安知淺心思飛快轉動,試圖想明白他們葫蘆裏賣的什麽藥。
正在這時,她注意到了主席上那幾位的臉色變得難看起來。
安知淺立馬反應過來,“你把那件事給顧爺說了?”
蕭宸挑眉,難得露出溫和的笑。
“聰明。
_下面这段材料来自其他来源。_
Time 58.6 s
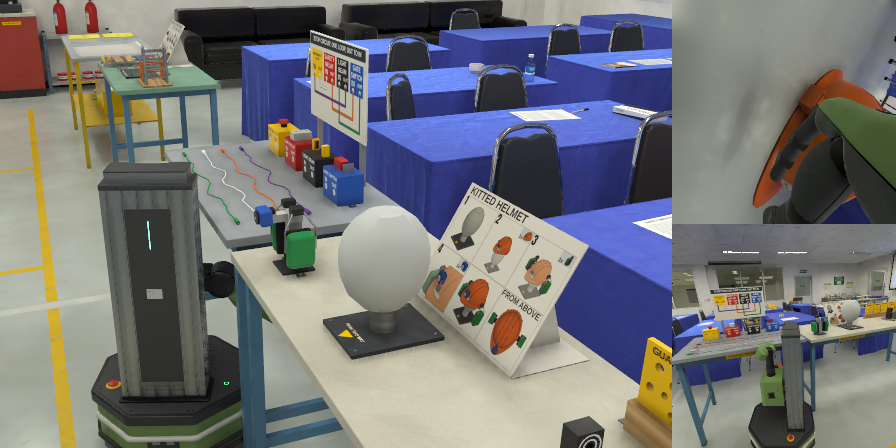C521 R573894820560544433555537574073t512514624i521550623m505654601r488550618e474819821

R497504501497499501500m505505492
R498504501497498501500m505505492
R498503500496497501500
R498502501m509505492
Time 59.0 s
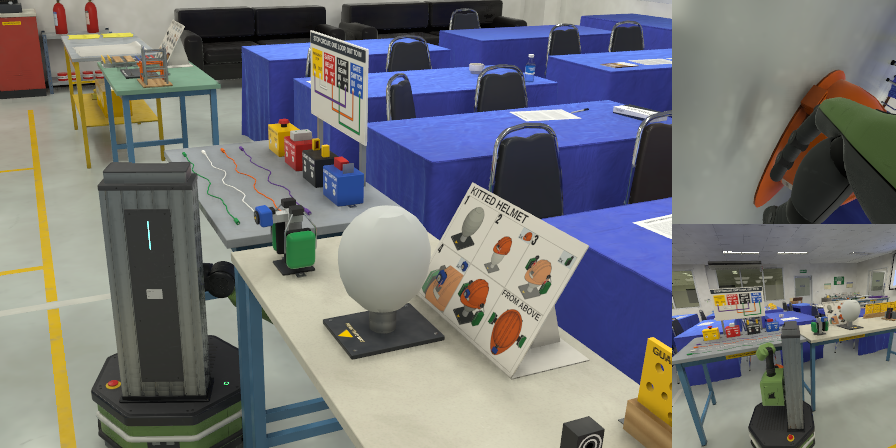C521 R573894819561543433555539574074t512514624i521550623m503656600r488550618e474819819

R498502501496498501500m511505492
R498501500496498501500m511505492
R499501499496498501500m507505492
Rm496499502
”
安知淺嘴角雖然笑著,但心沉了下來。
依著初天風現在這個身份位置,就算他遲到也是無傷大雅。
但,初天風千不該萬不該在安知淺父親的葬禮上遲到。
作為當年和安知淺父親一起打江山的人,初家的那幾位長老在葬禮上哭的泣不成聲,甚至住在靈堂給初父守靈。
這初天風剛坐上初家家主之位就飄了。
守靈了三天,直到最後一天他才姍姍來遲。
這件事成為了紮在初家元老們心裏的一根針。
現在,在顧擎蒼安排的這群人的烘托下,初家元老們又想起了初父走的那天,一個個臉色極為難看,甚至有人拿起手機給初天風打電話。
沒一會,初天風黑著臉來的。
旁邊跟著初墨。
安知淺轉念一想,明白了為什麽初天風心情會這麽差。
顧擎蒼發的請柬裏麵沒有寫明開宴會的目的,同時,初天風故意不來,就是想顯擺一下自己的地位,讓顧擎蒼沒法下台。
但在顧擎蒼的挑撥之下,初家那批老臣坐不住了。
一個個不知道在手機上怎麽訓斥的初天風,逼得初天風不得不來。
像這種小地方的私人宴會,初天風從來不會去。
他自詡清高,認為來了這種地方就是自降身段。
現在,初天風來了。
來了這個他一直瞧不起的私人宴會。
周圍的人看見初天風忍不住再次小聲議論起來。
“初家家主怎麽現在才到……”
“欸,人家是大世家的家主,晚一點也正常。”
“可是蕭家和初家不是差不多嗎?怎麽人家蕭家就沒擺譜呢……”
……
初天風擺著一張臭臉,邁步走到顧擎蒼身邊。
“這都是你逼我的。”
初天風本想用隻有兩個人能聽見的聲音說話,卻不想顧擎蒼刻意打開了麥克風。
整個宴會都回**著初天風的聲音。
初天風臉色更難看了。
“不好意思,我忘了關了。”說著,顧擎蒼故作歉意的關掉了麥克風,“我記得我應該秘書給您送去了請柬。這明明是請,怎麽到你嘴裏就變成了逼了?”